Literature DB >> 8800629

Antiparkinsonian agents. Drug interactions of clinical significance.

R F Pfeiffer1.   

Abstract

Within the past 3 decades revolutionary changes have taken place in the pharmacological management of Parkinson's disease. Used alone, or often in combination, antiparkinsonian agents can dramatically and meaningfully ameliorate the symptoms of Parkinson's disease. However, with the development of effective therapeutic agents has come the potential for drug interactions; these interactions can produce consequences that range from the inconsequential to incapacitating and even life-threatening. Drug-drug interactions are not a major problem with either the anticholinergic medications or amantadine. However, cumulative anticholinergic toxicity may occur when multiple drugs with anticholinergic properties are utilised concomitantly, and amantadine toxicity can be triggered by drugs that impair its renal clearance. Gastric emptying and levodopa absorption can be significantly altered by medications and dietary contents.
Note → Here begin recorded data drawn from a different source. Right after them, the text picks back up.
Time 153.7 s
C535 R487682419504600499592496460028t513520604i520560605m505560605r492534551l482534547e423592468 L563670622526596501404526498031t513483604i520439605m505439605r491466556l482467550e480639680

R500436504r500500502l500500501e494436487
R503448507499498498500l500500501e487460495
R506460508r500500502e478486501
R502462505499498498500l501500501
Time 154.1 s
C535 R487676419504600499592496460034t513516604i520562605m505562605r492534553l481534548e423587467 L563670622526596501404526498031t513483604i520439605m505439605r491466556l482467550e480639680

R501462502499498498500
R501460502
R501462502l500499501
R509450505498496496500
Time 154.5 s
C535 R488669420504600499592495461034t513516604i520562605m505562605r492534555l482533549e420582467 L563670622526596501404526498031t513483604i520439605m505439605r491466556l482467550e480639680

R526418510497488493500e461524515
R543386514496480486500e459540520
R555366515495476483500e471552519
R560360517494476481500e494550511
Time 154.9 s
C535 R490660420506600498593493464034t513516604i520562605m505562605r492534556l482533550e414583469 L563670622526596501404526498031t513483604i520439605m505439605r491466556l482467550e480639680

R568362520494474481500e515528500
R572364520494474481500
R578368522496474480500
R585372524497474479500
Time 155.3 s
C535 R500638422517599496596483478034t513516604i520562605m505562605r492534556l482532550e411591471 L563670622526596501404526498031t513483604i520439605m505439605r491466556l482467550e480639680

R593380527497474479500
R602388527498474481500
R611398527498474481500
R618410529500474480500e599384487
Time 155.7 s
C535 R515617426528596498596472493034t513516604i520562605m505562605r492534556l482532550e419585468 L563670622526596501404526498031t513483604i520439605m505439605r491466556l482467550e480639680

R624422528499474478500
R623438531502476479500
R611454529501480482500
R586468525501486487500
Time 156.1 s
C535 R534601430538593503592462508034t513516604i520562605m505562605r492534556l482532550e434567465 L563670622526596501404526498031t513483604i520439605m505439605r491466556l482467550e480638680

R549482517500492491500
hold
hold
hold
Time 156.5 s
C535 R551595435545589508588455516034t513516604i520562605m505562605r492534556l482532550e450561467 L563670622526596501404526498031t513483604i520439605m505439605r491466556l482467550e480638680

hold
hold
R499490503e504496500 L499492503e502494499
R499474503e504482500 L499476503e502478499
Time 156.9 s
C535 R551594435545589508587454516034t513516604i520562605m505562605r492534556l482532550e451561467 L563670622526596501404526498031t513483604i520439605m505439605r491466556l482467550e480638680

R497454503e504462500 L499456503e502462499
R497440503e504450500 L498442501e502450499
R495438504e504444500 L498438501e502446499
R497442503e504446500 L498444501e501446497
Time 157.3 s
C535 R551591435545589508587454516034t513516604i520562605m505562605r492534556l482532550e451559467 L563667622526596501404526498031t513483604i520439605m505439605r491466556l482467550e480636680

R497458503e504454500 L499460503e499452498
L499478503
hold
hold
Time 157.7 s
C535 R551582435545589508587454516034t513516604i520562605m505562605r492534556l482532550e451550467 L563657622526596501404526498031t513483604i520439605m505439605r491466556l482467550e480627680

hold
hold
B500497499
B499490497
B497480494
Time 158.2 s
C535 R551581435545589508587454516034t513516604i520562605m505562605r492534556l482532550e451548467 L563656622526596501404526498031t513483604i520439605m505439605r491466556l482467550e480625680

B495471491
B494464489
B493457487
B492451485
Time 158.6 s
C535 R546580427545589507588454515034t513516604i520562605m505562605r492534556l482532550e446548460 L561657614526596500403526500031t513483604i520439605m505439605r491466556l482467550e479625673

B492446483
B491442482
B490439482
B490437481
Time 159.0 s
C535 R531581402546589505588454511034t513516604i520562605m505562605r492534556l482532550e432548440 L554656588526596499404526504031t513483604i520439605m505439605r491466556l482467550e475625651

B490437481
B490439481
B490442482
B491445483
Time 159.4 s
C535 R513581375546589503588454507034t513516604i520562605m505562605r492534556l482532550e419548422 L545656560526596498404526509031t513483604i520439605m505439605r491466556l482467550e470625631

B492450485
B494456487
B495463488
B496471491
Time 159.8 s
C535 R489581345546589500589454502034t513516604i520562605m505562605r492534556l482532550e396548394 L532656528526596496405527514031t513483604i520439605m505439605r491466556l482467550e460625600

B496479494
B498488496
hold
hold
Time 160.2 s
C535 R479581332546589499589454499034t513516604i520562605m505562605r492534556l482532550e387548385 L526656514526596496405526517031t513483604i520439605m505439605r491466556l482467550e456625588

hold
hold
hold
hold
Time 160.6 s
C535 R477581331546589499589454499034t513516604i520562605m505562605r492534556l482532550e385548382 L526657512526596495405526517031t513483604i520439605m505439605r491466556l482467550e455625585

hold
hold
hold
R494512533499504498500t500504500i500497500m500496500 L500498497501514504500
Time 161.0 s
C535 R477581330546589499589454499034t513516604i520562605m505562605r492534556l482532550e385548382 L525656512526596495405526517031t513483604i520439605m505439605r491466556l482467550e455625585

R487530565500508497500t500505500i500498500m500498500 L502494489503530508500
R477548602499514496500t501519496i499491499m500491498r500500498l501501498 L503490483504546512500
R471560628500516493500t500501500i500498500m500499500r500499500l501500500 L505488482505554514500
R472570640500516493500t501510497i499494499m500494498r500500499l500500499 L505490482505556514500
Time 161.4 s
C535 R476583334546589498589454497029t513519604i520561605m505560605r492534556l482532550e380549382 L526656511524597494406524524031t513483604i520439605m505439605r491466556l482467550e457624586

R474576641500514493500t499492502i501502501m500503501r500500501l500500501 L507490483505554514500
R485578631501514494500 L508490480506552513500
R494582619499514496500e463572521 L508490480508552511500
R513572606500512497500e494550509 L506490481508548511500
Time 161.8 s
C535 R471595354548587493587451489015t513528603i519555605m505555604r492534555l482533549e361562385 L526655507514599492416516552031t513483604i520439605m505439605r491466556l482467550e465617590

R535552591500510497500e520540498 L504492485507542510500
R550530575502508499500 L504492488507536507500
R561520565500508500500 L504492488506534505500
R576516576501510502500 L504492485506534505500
A rather extensive array of medications can interfere with dopaminergic function and thus produce clinical parkinsonism or impair the effectiveness of levodopa. The effectiveness of direct dopamine agonists can also be affected by a small group of agents. As a selective monoamine oxidase type B (MAO-B) inhibitor, selegiline (deprenyl) is free of the 'cheese-effect' when employed in recommended dosages. However, potentially life-threatening drug interactions, with both pethidine (meperidine) and with fluoxetine and other antidepressant medications, have been described, presumably occurring via serotonergic mechanisms. Awareness of the potential for drug interactions with antiparkinsonian agents, and prompt recognition of them when they do occur, is vital for the optimum clinical management of Parkinson's disease.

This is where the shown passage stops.